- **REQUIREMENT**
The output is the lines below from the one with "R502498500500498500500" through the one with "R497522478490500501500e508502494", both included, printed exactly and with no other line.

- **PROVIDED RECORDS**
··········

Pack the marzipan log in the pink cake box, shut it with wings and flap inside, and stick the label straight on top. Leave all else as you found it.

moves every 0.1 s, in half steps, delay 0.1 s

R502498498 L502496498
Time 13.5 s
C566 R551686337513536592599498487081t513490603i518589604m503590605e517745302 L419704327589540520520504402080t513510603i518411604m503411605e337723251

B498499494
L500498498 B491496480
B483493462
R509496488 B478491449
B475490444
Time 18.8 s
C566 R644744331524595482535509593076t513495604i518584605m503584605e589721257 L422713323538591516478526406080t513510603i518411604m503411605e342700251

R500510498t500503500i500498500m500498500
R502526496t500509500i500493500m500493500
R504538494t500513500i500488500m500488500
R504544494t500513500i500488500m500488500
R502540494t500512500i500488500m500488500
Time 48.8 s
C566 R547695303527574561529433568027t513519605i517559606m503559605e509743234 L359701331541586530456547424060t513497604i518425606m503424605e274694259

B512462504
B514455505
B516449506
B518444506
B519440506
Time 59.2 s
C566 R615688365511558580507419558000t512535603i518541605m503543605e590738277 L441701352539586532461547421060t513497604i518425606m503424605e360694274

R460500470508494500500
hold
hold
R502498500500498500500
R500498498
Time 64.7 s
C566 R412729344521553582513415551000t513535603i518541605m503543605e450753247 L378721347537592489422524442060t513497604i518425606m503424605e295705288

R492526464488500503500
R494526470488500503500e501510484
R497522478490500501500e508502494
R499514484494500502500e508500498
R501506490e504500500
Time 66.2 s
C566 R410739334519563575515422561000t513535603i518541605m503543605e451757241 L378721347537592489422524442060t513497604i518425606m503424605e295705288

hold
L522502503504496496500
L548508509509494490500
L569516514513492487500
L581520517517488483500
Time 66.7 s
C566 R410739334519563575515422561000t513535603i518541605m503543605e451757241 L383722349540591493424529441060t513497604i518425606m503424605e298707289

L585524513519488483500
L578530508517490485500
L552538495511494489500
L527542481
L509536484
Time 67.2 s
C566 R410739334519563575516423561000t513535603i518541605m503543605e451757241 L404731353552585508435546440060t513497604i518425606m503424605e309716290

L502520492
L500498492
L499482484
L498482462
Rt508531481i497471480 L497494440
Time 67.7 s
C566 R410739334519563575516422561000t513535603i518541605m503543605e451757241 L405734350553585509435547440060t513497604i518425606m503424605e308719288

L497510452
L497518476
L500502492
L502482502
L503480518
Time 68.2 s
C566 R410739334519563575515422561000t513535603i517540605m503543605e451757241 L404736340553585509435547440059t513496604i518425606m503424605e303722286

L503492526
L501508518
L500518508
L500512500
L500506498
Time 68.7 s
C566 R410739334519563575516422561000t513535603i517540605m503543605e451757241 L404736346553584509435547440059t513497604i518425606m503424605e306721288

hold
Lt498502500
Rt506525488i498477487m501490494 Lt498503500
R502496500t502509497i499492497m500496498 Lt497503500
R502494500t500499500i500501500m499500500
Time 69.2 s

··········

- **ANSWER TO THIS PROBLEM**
R502498500500498500500
R500498498
Time 64.7 s
C566 R412729344521553582513415551000t513535603i518541605m503543605e450753247 L378721347537592489422524442060t513497604i518425606m503424605e295705288

R492526464488500503500
R494526470488500503500e501510484
R497522478490500501500e508502494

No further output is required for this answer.